Читаем Семь дней в искусстве полностью

В том, что касается спального места, Мураками тоже неприхотлив. У художника, по сути, нет дома – только спальня, прямо здесь, в нескольких ярдах от его стола. Нечто вроде спальни есть в нью-йоркской студии Мураками, а в двух его мастерских в Сайтаме на этот случай имеются матрасы. Он ежедневно работает в течение нескольких часов, но два-три раза в день ему нужно вздремнуть. Мураками – нонконформист во многих отношениях, но следует национальным традициям в вопросах трудовой этики, ибо для «Kaikai Kiki» характерны все особенности японской корпоративной культуры, известной своими высокими требованиями.

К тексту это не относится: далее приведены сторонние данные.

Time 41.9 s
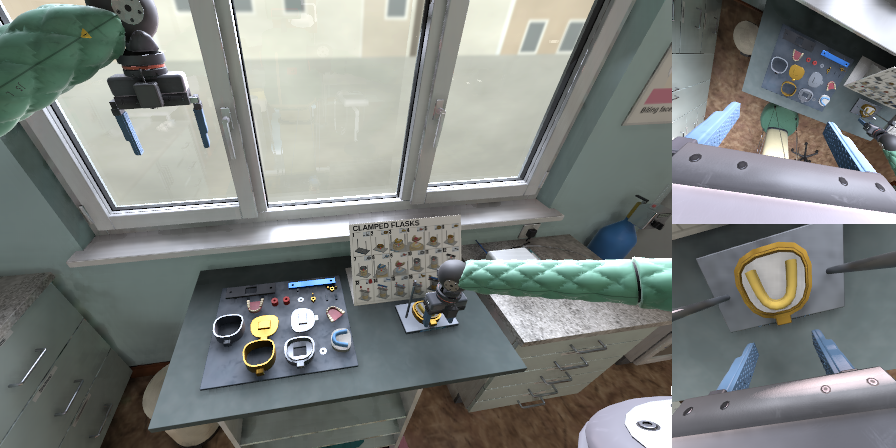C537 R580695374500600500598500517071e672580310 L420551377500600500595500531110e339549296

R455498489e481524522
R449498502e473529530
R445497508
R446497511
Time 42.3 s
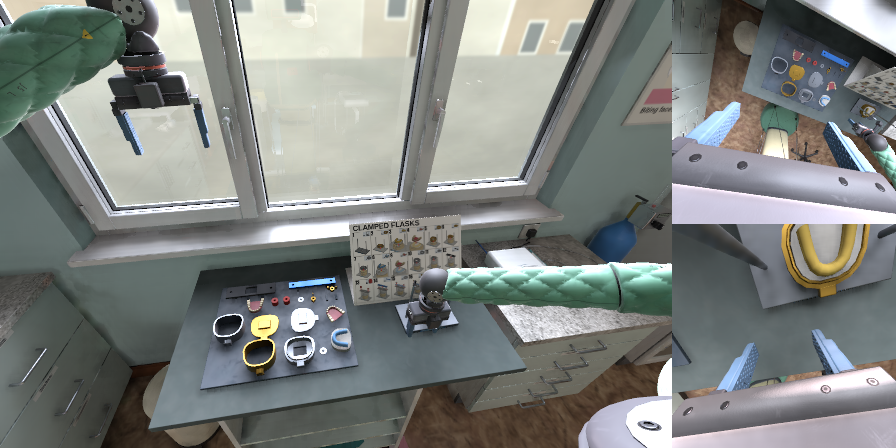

Спальня Мураками совсем не похожа на спальню. Тут и кровать-то не сразу заметишь: синий диван, а на нем поролоновая подушка и какая-то скомканная тряпка, в которой угадываются трусы-боксеры. Одна стена в этом помещении стеклянная, и, хотя оно не просматривается непосредственно из студии, где работают помощники Мураками, оно мало походит на «личные покои». На белых полках мое внимание привлекли большой винтаж Hello Kitty[49], зеленый монстр-капля с закрытыми глазами, женская фигура в стиле легкого порно и пластиковые персонажи картин Иеронима Босха. DVD-диски с фильмами Хаяо Миядзаки (режиссер фильма «Унесенные призраками» и других знаменитых анимационных кинокартин – один из кумиров Мураками) аккуратно стояли в ряд, а книги по искусству (о таких художниках-колористах, как Анри Матисс, и таких мастерах гиперболизации, как Фрэнсис Бэкон) вперемешку лежали внизу. Когда мы в тот день расставались, Мураками сказал мне: «Я отказался от нормальной жизни, чтобы посвятить себя работе. Может, вы ждете более романтической истории?»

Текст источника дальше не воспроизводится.